Sri Lanka DNA tests confirm Easter attacks ringleader was hotel bomber
The government's main forensic laboratory matched the ringleader of the Easter attacks, Zahran Hashim's daughter's DNA with the remains of one of the bombers at the Shangi-La hotel.
PHOTO: Reuters

COLOMBO - Sri Lanka's police Tuesday (May 21) said DNA tests confirmed that the ringleader of the Easter attacks, Zahran Hashim, was one of the suicide bombers who blew himself up at the Shangri-La hotel.

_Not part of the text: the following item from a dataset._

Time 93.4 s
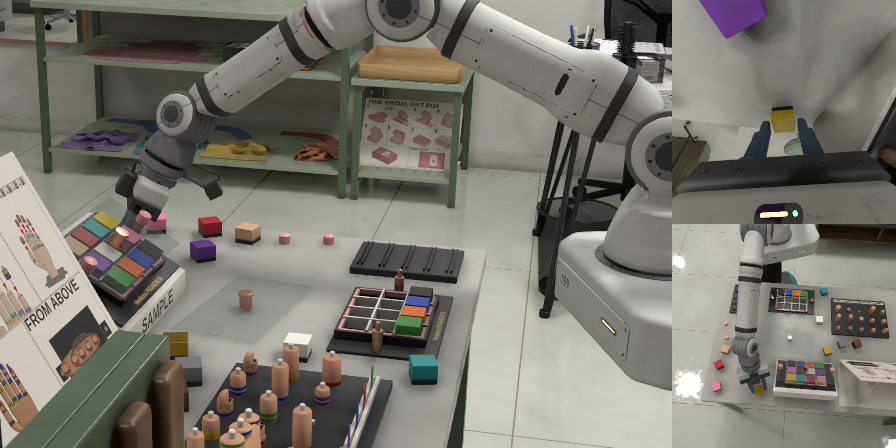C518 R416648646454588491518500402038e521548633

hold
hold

Police spokesman Ruwan Gunasekera said the government's main forensic laboratory matched Hashim's daughter's DNA with the remains of one of the bombers at the hotel.

"With the latest test results we have re-confirmed the identities of all the seven suicide bombers plus two others who exploded explosives on April 21," Gunasekera said, explaining that police had matched their DNA with that of their relatives.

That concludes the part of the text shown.